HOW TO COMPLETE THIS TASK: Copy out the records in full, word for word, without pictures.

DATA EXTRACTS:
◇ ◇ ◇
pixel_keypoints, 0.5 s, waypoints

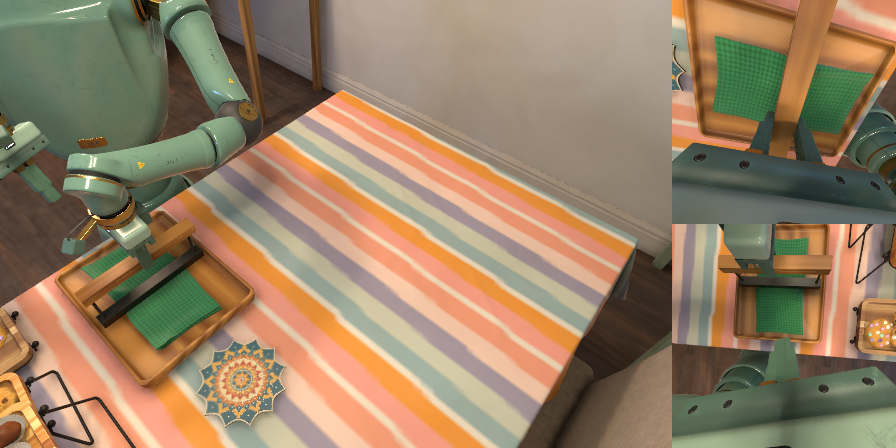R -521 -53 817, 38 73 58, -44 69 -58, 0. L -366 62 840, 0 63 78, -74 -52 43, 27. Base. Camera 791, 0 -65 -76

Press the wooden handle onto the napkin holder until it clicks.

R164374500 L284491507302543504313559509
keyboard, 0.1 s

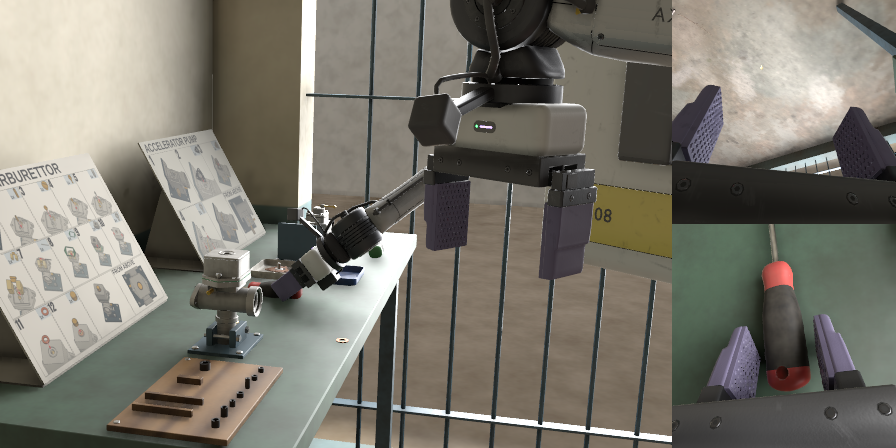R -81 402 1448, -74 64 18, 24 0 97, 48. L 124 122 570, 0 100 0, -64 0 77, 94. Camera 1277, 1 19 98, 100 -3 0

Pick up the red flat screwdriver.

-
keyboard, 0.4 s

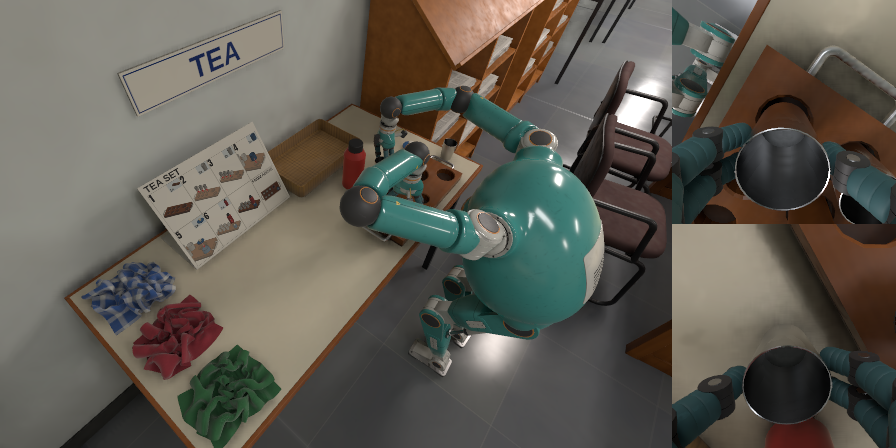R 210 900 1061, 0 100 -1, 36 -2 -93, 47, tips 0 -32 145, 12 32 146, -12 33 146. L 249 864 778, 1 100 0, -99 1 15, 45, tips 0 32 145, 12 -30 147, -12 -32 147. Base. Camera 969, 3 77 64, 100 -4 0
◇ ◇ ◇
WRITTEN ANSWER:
pixel_keypoints, 0.5 s, waypoints

R -521 -53 817, 38 73 58, -44 69 -58, 0. L -366 62 840, 0 63 78, -74 -52 43, 27. Base. Camera 791, 0 -65 -76

Press the wooden handle onto the napkin holder until it clicks.

R164374500 L284491507302543504313559509
keyboard, 0.1 s

R -81 402 1448, -74 64 18, 24 0 97, 48. L 124 122 570, 0 100 0, -64 0 77, 94. Camera 1277, 1 19 98, 100 -3 0

Pick up the red flat screwdriver.

-
keyboard, 0.4 s

R 210 900 1061, 0 100 -1, 36 -2 -93, 47, tips 0 -32 145, 12 32 146, -12 33 146. L 249 864 778, 1 100 0, -99 1 15, 45, tips 0 32 145, 12 -30 147, -12 -32 147. Base. Camera 969, 3 77 64, 100 -4 0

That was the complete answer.